Ghibliothek

Eines Tages stellte Michael Leader fest, dass es “eine unfassbare gewaltige Lücke im kulturellen Wissen“ seines ansonsten genauso filmbesessenen Kumpels Jake Cunningham gab: “Er hatte kaum einen Studio Ghibli-Film gesehen.“ Da dies gar nicht ging, erstellte Michael einen „strengen und straffen Lehrplan für Mike“ und das Resultat ist dieses bemerkenswerte Buch.

Angefangen bei Hayao Miyazakis 1984er Blockbuster Nausicaä aus dem Tal der Winde setzte sich das Duo chronologisch und intensiv – aber niemals ausufernd! – mit den einzelnen Ghibli-Filmen auseinander. Dabei war es Michael, der die jeweiligen Hintergrundinfos lieferte, während Jake, der manche Filme zum ersten Mal sah, ebenso lebendige wie subjektive Kritiken zu Papier brachte.

Das Konzept geht voll auf und das Buch lädt auf 200 sehr schön bebilderten Farbseiten zu einer spannenden Zeitreise ein. Wer sich darauf einlässt, ist 1986 dabei, als Miyazaki mit Das Schloss im Himmel den ersten Ghibli-Film drehte. Zwei Jahre später später brachte das Studio mit Miyazakis Mein Nachbar Totoro und Isao Takahatas Die letzten Glühwürmchen am selben Tag zwei sehr unterschiedliche Filme in die Kinos.

Die beiden Studiogründer beschritten völlig unterschiedliche Wege. Nachdem Takahata mit Only Yesterday einen schwer zu Herzen gehenden Film in Szene setzte, machte er mit Pom Poko, Meine Nachbarn die Yamadas und Die Legende der Prinzessin Kaguya ohne Rücksicht auf Verluste sein eigenes Ding. Hayao Miyazaki hingegen reihte Klassiker an Klassiker: Kikis kleiner Lieferservice, Porco Rosso, Prinzessin Mononoke, Chihiros Reise ins Zauberland, Das wandelnde Schloss, Ponyo und Wie der Wind sich hebt.

Doch das ist noch lange nicht alles.

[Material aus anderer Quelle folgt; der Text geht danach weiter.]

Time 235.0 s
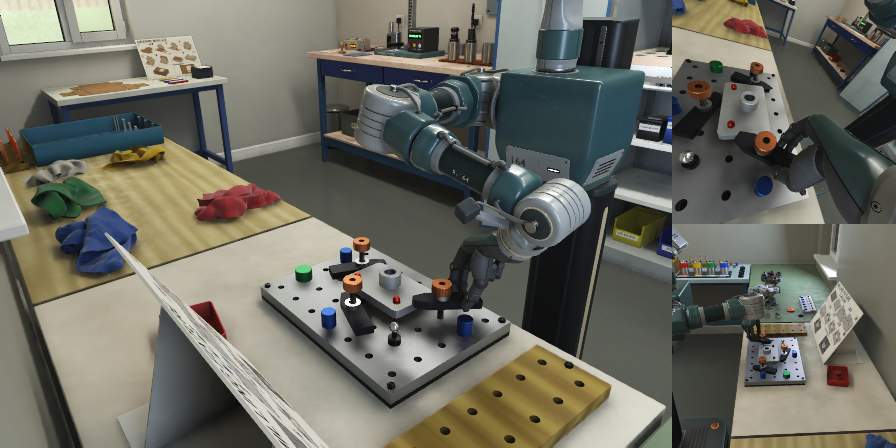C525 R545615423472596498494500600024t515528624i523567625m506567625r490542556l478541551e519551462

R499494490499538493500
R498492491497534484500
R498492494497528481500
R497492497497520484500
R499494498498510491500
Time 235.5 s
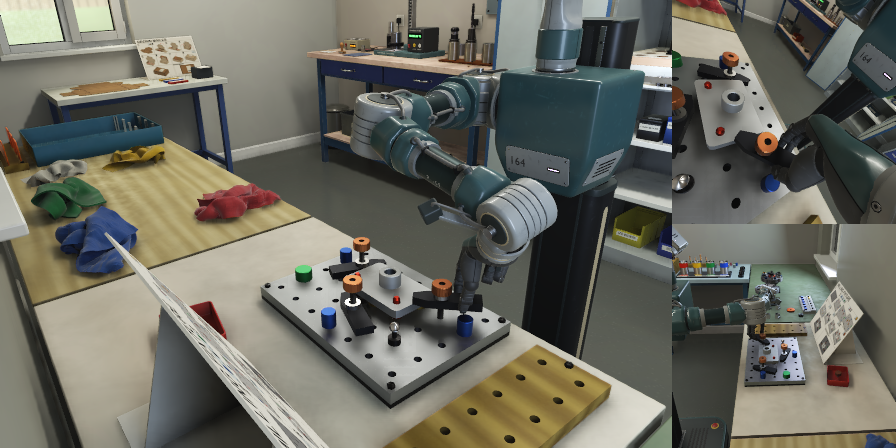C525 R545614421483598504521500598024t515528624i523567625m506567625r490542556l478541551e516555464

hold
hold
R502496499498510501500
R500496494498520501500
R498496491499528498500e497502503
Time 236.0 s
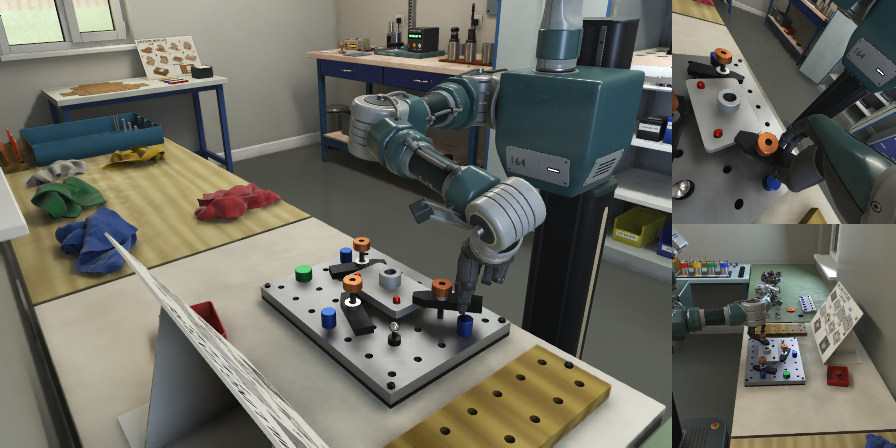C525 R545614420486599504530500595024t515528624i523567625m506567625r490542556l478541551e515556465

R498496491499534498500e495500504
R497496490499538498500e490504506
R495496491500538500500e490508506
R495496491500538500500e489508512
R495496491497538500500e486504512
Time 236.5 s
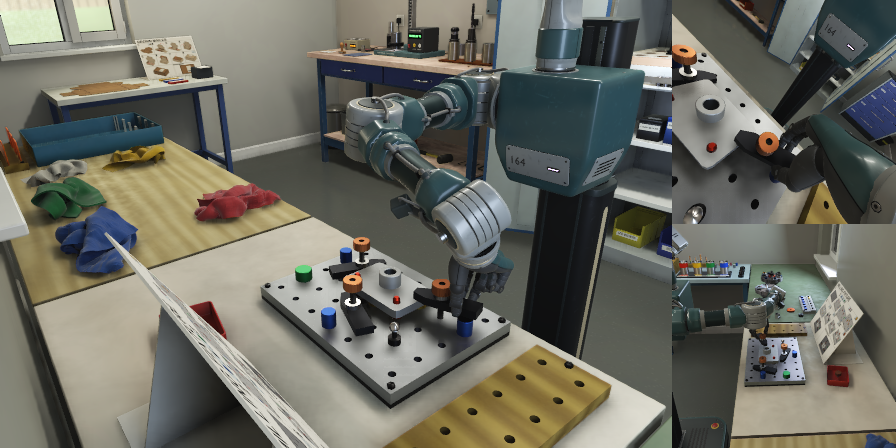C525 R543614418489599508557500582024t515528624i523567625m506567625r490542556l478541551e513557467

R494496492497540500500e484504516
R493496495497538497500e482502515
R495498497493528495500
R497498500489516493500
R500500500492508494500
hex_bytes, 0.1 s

Dieses Buch erzählt auch darüber, wie Miyazakis Sohn Goko 2006 mit Die Chroniken von Erdsee an der Kinokasse zwar erfolgreich war, doch auch sehr viel Spott erntete und Ursula K. Le Guin, die Autorin der dem Film zugrundeliegenden Fantasy-Romane, verärgerte, Besprochen werden auch Die rote Schildkröte vom Niederländer Michael Dudok und der am Computer animierte Film Aya und die Hexe, die sich beide nicht so recht in die restliche Ghibli-Filmografie einfügen wollen.

Die 2022 erschienene erste Auflage der Ghibliothek ist bereits vergriffen und mittlerweile liegt eine neue Ausgabe vor, die zusätzlich noch ein Nachwort emthält, sowie eine Besprechung zu Hayao Miyazakis möglicherweise tatsächlich letzten Ghibli-Film Der Junge und der Reiher.

In derselben Aufmachung ist das ebenfalls von Michael und Jake verfasste Buch Die Anime-Bibliothek erschienen. Dieser “ultimative Guide zum japanischen Animationsfilm“ enthält je einen ausgewählten Film von dreißig Regisseuren, also z. b. Akira von Katsuhiro Otomo, Ghost in the Shell von Mamoru Oshii oder Your Name von Makoto Shinkai.

Durch die Hintertür ist es dem Duo auch gelungen “Studio Ghibli“ in ihren ebenfalls sehr lesenswerten Anime-Guide zu schmuggeln, denn mit Lupin III: Das Schloss des Cagliostro ist darin auch der erste Kinofilm von Hayao Miyazaki enthalten.